58.BÖLÜM

235 37 20
                                    

33 YIL SONRA...

(Bölüm Şarkısı/1: Incibus - Dig)

15 Mayıs 2050/Pazar
Norveç/Oslo Mentalslykehus

"Devamında ne olmuş? Mahur'un çocuklarına ne olmuş?"

"Mahur'un çok güzel bir kızı ve çok yakışıklı bir de oğlu olmuş. Bunlar büyümüşler, okumuşlar, iş sahibi olmuşlar ve sonra da evlenmişler. Şimdi, bir de çocukları varmış. Bu kitabı da onlar yazmış."

"Güzel yazmışlar. Güzel anlatmışlar. Ama..."

"Ama?"

"Ama kimsenin bilmediği bir şeyi yazmayı unutmuşlar." Dedim düşünceli bir şekilde gülümserken. Karşımdaki genç kadın ve genç adam merakla bana baktılar.

"Neyi?"

"O gün, Jonas öldüğünde Mahur'a verilen cüzdandan çıkan resmi. Jonas, Mahur'un vesikalık resmini hep cüzdanında saklamış. Neden biliyor musunuz?" Mahzunca gülümsedim. Elim, istem dışı yıllardır boynumda kolye olarak asılı olan yüzüğe gitti. Güç almak istercesine kolyenin ucundaki yüzüğü sıktım.
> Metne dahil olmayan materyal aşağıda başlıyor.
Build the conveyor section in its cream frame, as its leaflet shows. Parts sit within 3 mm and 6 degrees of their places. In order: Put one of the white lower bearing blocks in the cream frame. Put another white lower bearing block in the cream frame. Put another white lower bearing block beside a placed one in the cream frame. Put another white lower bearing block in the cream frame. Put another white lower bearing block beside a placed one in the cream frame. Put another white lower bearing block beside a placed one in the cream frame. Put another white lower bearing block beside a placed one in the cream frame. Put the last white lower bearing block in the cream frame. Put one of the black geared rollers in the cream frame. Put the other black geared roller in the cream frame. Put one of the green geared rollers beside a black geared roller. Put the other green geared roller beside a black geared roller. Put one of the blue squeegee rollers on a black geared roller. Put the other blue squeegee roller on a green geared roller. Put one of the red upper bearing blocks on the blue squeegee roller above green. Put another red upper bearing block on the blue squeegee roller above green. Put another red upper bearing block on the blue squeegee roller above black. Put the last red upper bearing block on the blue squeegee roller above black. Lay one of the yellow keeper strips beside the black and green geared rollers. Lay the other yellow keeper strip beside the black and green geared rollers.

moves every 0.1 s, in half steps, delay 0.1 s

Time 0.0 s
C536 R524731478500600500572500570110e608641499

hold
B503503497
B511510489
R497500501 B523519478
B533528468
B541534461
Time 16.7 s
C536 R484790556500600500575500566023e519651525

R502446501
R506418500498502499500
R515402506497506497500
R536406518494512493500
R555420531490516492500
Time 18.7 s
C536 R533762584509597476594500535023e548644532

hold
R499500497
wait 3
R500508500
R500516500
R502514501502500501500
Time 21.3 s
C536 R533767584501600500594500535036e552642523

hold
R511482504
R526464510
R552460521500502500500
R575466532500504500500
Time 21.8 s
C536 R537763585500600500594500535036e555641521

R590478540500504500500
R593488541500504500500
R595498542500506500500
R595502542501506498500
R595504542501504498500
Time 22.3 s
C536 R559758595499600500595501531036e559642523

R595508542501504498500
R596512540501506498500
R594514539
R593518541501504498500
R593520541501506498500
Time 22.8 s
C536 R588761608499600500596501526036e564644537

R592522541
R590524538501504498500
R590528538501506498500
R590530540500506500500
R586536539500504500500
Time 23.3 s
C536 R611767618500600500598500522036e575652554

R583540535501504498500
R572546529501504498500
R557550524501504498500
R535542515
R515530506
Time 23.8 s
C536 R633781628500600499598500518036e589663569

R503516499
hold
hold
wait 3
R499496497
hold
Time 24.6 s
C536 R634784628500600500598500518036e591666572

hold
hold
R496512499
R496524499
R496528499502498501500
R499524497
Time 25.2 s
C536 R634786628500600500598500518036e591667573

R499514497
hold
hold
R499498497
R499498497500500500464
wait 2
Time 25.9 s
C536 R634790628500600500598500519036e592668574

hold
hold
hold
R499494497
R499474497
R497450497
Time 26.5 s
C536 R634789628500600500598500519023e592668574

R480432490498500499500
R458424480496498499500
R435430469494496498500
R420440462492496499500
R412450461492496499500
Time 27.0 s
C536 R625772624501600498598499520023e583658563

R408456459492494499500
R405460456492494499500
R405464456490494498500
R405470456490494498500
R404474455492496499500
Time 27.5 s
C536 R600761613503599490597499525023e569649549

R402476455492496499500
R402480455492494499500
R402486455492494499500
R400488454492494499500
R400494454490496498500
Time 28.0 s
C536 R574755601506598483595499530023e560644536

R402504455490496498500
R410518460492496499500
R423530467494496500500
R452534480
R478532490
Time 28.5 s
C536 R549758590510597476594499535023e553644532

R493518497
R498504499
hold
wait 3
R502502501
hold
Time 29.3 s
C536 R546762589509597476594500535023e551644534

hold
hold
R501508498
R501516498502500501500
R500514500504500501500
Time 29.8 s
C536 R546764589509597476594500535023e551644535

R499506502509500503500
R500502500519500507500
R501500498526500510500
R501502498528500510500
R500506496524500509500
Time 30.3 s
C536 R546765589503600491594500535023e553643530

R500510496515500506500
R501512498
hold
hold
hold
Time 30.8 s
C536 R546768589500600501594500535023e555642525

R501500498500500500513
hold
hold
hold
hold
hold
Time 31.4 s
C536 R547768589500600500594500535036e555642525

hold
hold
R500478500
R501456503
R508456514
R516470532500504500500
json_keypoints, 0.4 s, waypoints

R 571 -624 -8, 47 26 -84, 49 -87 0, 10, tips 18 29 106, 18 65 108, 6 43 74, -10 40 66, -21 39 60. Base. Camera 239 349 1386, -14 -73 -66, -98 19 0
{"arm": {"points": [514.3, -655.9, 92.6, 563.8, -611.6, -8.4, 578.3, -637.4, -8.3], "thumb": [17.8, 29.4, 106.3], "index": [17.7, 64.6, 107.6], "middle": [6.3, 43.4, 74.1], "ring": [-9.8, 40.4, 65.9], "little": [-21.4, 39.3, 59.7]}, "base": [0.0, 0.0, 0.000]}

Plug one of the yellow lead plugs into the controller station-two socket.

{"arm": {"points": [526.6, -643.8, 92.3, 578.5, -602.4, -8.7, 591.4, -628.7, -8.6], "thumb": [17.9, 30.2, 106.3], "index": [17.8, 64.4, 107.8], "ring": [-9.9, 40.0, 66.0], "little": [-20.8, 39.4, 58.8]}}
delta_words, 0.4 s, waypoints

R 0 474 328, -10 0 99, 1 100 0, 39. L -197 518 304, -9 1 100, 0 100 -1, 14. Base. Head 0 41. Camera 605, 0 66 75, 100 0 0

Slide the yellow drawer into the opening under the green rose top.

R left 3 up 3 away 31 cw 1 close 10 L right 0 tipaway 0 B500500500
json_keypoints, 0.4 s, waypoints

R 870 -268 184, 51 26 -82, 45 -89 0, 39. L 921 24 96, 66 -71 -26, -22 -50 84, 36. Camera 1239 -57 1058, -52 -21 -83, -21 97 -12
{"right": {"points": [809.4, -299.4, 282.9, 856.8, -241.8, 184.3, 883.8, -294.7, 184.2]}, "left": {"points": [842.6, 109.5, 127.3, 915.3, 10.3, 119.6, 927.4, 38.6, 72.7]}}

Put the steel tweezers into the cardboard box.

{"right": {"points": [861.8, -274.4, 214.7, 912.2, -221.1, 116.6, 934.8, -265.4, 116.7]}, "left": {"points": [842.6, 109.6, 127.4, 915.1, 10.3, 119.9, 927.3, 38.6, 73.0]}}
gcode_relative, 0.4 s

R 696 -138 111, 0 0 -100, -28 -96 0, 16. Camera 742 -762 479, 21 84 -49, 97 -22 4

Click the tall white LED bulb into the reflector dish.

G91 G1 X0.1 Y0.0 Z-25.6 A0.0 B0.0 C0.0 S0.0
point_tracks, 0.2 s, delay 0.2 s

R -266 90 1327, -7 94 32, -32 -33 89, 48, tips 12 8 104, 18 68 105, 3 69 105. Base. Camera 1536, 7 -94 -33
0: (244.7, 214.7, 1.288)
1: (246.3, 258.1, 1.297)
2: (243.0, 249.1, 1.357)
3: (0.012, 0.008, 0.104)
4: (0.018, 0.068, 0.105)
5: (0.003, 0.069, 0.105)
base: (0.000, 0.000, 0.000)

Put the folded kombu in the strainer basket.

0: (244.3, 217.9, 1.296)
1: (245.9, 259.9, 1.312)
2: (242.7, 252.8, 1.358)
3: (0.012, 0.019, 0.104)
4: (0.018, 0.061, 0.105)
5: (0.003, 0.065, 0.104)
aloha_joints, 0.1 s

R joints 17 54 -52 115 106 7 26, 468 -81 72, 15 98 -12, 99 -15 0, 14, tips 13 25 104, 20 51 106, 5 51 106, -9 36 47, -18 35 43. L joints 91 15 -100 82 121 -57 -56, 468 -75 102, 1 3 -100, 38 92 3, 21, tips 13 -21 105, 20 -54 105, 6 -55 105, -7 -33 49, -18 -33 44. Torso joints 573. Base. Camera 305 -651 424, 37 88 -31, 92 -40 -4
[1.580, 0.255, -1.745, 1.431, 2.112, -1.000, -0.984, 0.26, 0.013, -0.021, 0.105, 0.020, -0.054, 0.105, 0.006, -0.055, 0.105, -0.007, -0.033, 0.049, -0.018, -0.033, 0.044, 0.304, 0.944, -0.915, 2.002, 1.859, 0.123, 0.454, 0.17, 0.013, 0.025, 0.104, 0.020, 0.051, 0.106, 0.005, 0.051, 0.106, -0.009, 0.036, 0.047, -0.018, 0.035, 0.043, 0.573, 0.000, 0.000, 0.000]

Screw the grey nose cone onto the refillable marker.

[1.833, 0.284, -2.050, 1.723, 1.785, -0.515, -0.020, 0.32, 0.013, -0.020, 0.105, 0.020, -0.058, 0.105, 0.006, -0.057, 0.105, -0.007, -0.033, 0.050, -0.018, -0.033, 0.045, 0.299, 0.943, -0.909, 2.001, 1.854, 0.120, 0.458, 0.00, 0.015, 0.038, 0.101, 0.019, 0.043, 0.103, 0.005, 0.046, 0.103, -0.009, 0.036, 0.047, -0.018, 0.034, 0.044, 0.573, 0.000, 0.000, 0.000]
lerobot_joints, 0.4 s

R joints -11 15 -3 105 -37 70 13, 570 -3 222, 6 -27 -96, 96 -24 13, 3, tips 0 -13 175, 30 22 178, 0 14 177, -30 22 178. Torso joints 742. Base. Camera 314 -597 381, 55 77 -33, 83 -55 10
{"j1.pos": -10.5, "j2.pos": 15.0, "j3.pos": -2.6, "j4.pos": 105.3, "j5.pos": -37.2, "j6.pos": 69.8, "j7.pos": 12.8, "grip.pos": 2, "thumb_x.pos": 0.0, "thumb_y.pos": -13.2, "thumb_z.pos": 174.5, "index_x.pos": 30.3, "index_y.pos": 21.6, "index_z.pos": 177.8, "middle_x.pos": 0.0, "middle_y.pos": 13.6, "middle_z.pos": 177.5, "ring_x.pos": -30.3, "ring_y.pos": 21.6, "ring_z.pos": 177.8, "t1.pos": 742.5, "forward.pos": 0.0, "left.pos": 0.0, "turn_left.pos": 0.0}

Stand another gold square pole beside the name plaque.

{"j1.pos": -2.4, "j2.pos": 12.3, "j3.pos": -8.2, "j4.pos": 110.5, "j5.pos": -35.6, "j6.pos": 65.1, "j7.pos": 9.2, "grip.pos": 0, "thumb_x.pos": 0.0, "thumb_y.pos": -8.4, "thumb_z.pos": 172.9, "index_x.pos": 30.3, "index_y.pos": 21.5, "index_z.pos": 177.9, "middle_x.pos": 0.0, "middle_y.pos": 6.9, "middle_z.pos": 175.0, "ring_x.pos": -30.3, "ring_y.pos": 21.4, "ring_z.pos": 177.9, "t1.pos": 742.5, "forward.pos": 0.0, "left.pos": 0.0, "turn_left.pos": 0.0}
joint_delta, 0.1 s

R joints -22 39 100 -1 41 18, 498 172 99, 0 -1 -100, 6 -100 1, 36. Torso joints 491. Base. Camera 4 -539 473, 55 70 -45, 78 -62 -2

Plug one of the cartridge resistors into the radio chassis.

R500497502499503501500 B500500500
"Neden?" İkisinin de gözleri dolmuştu ve bana, bakarken sanki 55 yaşında bir kadına değil de 5 yaşında küçük bir çocuğuna bakıyorlarmış gibiydiler. Bakışlarında şefkat barınıyor, özlem yatıyordu.

"Çünkü en değerliler en derinlerde saklanırmış. Jonas öyle söylemişti. Bakın, ben de onu en derinimde saklıyorum." Diyip, elimi kalbime götürdüm. Üçümüzün de gözlerinden yaşlar süzülürken genç kadın ve genç adam aynı an da ayağa kalkıp yanıma geldiler. Tam karşımda durduklarında eğilip sıkıca sarıldılar ve başıma birer öpücük kondurdular.

"Babam, çok ince ruhlu bir insanmış. Seni çok güzel sevip saklamış, anne."

"Ve sen de aynı şekilde çok zarif ruhlu bir kadınsın. Babamı çok güzel sevip saklıyorsun, anne."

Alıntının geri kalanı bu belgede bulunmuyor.